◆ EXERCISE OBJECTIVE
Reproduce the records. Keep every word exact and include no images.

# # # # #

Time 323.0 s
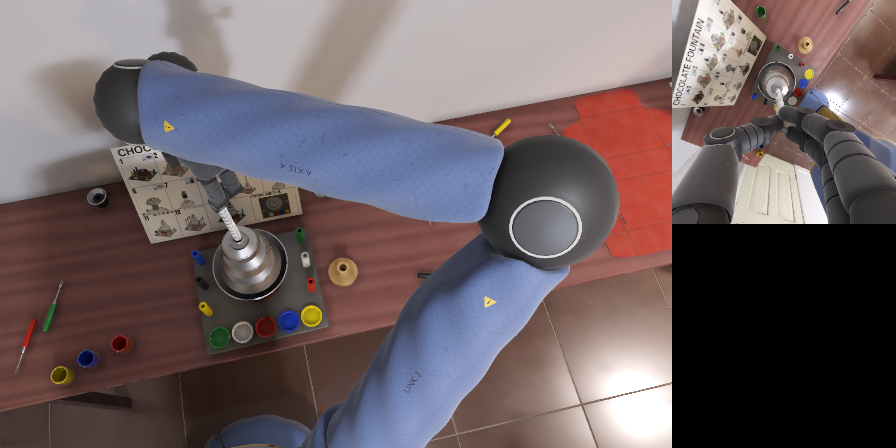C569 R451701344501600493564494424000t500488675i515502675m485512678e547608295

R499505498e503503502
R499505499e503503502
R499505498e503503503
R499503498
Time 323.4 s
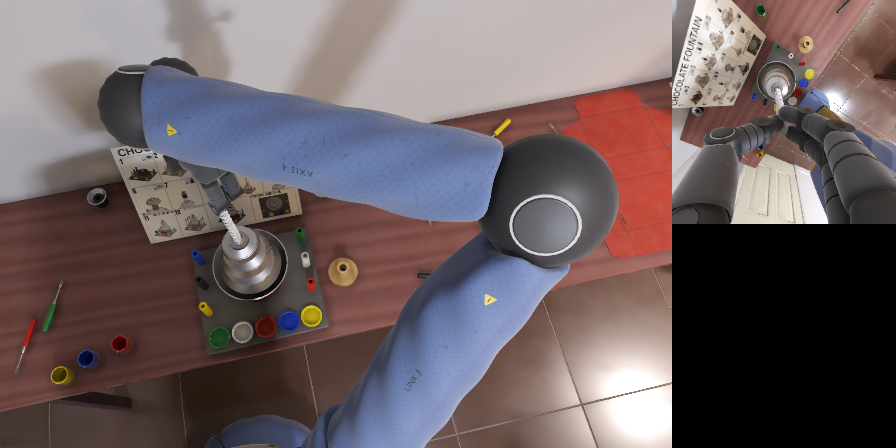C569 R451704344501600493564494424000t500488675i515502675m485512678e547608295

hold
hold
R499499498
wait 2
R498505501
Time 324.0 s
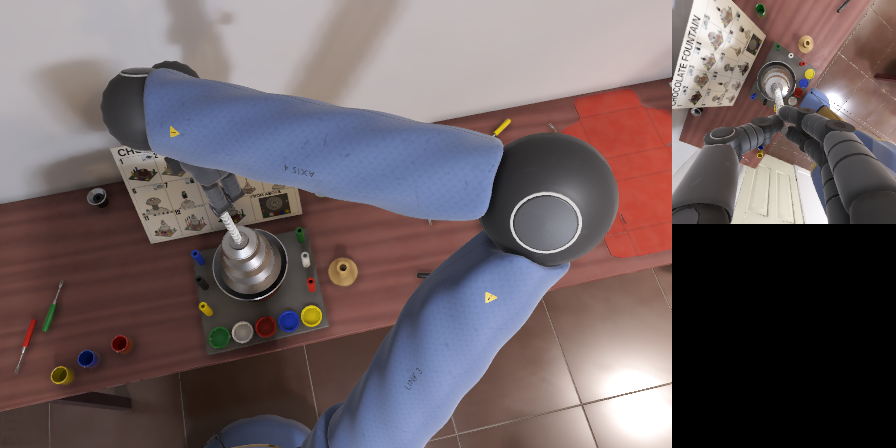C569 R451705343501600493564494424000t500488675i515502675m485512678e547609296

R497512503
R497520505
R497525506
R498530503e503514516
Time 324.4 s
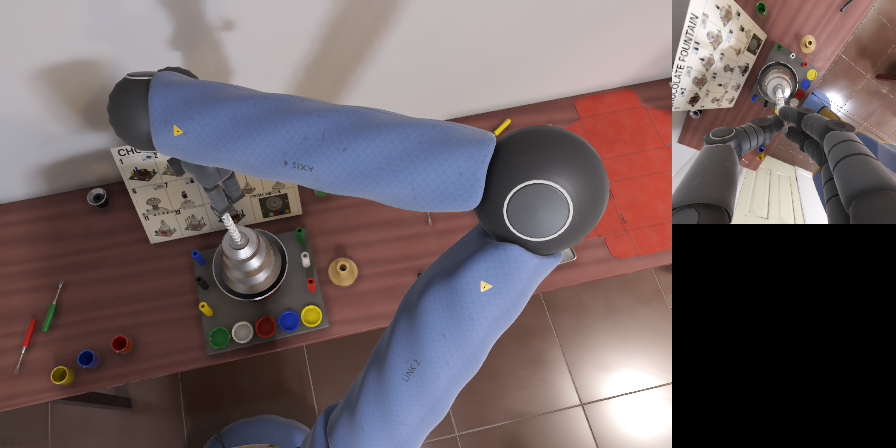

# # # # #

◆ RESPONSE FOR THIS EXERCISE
Time 323.0 s
C569 R451701344501600493564494424000t500488675i515502675m485512678e547608295

R499505498e503503502
R499505499e503503502
R499505498e503503503
R499503498
Time 323.4 s
C569 R451704344501600493564494424000t500488675i515502675m485512678e547608295

hold
hold
R499499498
wait 2
R498505501
Time 324.0 s
C569 R451705343501600493564494424000t500488675i515502675m485512678e547609296

R497512503
R497520505
R497525506
R498530503e503514516
Time 324.4 s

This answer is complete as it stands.